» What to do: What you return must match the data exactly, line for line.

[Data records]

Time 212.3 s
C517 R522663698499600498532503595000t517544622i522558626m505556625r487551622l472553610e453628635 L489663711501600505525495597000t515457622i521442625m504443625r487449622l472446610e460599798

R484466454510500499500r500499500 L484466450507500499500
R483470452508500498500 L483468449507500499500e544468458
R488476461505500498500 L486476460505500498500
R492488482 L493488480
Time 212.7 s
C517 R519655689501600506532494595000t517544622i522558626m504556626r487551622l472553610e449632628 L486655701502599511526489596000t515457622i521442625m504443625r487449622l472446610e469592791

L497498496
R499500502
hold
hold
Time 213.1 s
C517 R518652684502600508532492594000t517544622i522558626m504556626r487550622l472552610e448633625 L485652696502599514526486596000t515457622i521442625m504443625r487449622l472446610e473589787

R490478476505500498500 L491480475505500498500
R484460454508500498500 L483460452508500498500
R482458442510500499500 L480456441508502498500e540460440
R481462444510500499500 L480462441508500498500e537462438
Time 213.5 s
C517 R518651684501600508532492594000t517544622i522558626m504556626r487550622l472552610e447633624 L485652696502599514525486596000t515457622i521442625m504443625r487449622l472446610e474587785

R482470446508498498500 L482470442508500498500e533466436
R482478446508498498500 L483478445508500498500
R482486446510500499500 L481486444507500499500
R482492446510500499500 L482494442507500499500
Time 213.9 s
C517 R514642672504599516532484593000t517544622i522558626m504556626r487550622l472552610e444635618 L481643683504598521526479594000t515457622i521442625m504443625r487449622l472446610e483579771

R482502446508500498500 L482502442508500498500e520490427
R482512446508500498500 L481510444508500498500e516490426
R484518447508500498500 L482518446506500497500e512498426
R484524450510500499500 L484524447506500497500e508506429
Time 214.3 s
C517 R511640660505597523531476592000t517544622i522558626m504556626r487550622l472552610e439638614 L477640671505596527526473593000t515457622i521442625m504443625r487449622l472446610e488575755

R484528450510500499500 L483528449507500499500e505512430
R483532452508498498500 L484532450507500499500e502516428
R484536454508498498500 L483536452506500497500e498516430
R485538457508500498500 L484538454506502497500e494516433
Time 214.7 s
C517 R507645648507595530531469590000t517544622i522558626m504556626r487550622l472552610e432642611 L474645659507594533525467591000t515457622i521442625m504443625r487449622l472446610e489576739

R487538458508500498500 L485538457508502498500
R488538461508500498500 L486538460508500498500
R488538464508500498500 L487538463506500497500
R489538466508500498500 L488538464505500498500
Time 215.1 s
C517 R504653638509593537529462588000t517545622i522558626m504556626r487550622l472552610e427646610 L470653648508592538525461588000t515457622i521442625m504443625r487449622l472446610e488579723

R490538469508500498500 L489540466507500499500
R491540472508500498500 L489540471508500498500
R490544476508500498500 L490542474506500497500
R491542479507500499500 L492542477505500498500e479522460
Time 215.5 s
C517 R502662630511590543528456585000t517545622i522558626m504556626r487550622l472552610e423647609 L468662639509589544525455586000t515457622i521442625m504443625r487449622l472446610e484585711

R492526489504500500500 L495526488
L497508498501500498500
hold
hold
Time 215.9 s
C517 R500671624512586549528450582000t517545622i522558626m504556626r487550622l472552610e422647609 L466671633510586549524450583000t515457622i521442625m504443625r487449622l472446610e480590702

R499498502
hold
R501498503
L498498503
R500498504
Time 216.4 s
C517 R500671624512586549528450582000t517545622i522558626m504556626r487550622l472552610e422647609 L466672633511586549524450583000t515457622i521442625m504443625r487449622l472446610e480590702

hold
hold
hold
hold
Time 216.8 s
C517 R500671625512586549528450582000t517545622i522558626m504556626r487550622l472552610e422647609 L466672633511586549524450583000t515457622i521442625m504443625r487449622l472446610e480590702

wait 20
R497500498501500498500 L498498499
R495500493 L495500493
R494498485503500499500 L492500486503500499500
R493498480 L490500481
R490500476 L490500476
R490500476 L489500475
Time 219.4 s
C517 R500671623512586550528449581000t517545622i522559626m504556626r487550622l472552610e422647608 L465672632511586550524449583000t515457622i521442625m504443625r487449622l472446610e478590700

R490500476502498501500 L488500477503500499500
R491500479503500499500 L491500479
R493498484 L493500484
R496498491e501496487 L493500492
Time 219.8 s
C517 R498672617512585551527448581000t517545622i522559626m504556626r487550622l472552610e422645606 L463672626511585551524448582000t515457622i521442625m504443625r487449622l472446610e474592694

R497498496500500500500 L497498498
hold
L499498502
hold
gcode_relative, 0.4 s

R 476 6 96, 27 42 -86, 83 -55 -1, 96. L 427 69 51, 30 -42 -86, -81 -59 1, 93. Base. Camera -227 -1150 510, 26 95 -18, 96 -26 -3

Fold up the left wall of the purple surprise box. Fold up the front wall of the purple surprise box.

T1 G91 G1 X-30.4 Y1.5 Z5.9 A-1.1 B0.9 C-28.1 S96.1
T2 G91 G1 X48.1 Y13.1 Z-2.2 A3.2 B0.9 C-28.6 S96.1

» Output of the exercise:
Time 212.3 s
C517 R522663698499600498532503595000t517544622i522558626m505556625r487551622l472553610e453628635 L489663711501600505525495597000t515457622i521442625m504443625r487449622l472446610e460599798

R484466454510500499500r500499500 L484466450507500499500
R483470452508500498500 L483468449507500499500e544468458
R488476461505500498500 L486476460505500498500
R492488482 L493488480
Time 212.7 s
C517 R519655689501600506532494595000t517544622i522558626m504556626r487551622l472553610e449632628 L486655701502599511526489596000t515457622i521442625m504443625r487449622l472446610e469592791

L497498496
R499500502
hold
hold
Time 213.1 s
C517 R518652684502600508532492594000t517544622i522558626m504556626r487550622l472552610e448633625 L485652696502599514526486596000t515457622i521442625m504443625r487449622l472446610e473589787

R490478476505500498500 L491480475505500498500
R484460454508500498500 L483460452508500498500
R482458442510500499500 L480456441508502498500e540460440
R481462444510500499500 L480462441508500498500e537462438
Time 213.5 s
C517 R518651684501600508532492594000t517544622i522558626m504556626r487550622l472552610e447633624 L485652696502599514525486596000t515457622i521442625m504443625r487449622l472446610e474587785

R482470446508498498500 L482470442508500498500e533466436
R482478446508498498500 L483478445508500498500
R482486446510500499500 L481486444507500499500
R482492446510500499500 L482494442507500499500
Time 213.9 s
C517 R514642672504599516532484593000t517544622i522558626m504556626r487550622l472552610e444635618 L481643683504598521526479594000t515457622i521442625m504443625r487449622l472446610e483579771

R482502446508500498500 L482502442508500498500e520490427
R482512446508500498500 L481510444508500498500e516490426
R484518447508500498500 L482518446506500497500e512498426
R484524450510500499500 L484524447506500497500e508506429
Time 214.3 s
C517 R511640660505597523531476592000t517544622i522558626m504556626r487550622l472552610e439638614 L477640671505596527526473593000t515457622i521442625m504443625r487449622l472446610e488575755

R484528450510500499500 L483528449507500499500e505512430
R483532452508498498500 L484532450507500499500e502516428
R484536454508498498500 L483536452506500497500e498516430
R485538457508500498500 L484538454506502497500e494516433
Time 214.7 s
C517 R507645648507595530531469590000t517544622i522558626m504556626r487550622l472552610e432642611 L474645659507594533525467591000t515457622i521442625m504443625r487449622l472446610e489576739

R487538458508500498500 L485538457508502498500
R488538461508500498500 L486538460508500498500
R488538464508500498500 L487538463506500497500
R489538466508500498500 L488538464505500498500
Time 215.1 s
C517 R504653638509593537529462588000t517545622i522558626m504556626r487550622l472552610e427646610 L470653648508592538525461588000t515457622i521442625m504443625r487449622l472446610e488579723

R490538469508500498500 L489540466507500499500
R491540472508500498500 L489540471508500498500
R490544476508500498500 L490542474506500497500
R491542479507500499500 L492542477505500498500e479522460
Time 215.5 s
C517 R502662630511590543528456585000t517545622i522558626m504556626r487550622l472552610e423647609 L468662639509589544525455586000t515457622i521442625m504443625r487449622l472446610e484585711

R492526489504500500500 L495526488
L497508498501500498500
hold
hold
Time 215.9 s
C517 R500671624512586549528450582000t517545622i522558626m504556626r487550622l472552610e422647609 L466671633510586549524450583000t515457622i521442625m504443625r487449622l472446610e480590702

R499498502
hold
R501498503
L498498503
R500498504
Time 216.4 s
C517 R500671624512586549528450582000t517545622i522558626m504556626r487550622l472552610e422647609 L466672633511586549524450583000t515457622i521442625m504443625r487449622l472446610e480590702

hold
hold
hold
hold
Time 216.8 s
C517 R500671625512586549528450582000t517545622i522558626m504556626r487550622l472552610e422647609 L466672633511586549524450583000t515457622i521442625m504443625r487449622l472446610e480590702

wait 20
R497500498501500498500 L498498499
R495500493 L495500493
R494498485503500499500 L492500486503500499500
R493498480 L490500481
R490500476 L490500476
R490500476 L489500475
Time 219.4 s
C517 R500671623512586550528449581000t517545622i522559626m504556626r487550622l472552610e422647608 L465672632511586550524449583000t515457622i521442625m504443625r487449622l472446610e478590700

R490500476502498501500 L488500477503500499500
R491500479503500499500 L491500479
R493498484 L493500484
R496498491e501496487 L493500492
Time 219.8 s
C517 R498672617512585551527448581000t517545622i522559626m504556626r487550622l472552610e422645606 L463672626511585551524448582000t515457622i521442625m504443625r487449622l472446610e474592694

R497498496500500500500 L497498498
hold
L499498502
hold
gcode_relative, 0.4 s

R 476 6 96, 27 42 -86, 83 -55 -1, 96. L 427 69 51, 30 -42 -86, -81 -59 1, 93. Base. Camera -227 -1150 510, 26 95 -18, 96 -26 -3

Fold up the left wall of the purple surprise box. Fold up the front wall of the purple surprise box.

T1 G91 G1 X-30.4 Y1.5 Z5.9 A-1.1 B0.9 C-28.1 S96.1
T2 G91 G1 X48.1 Y13.1 Z-2.2 A3.2 B0.9 C-28.6 S96.1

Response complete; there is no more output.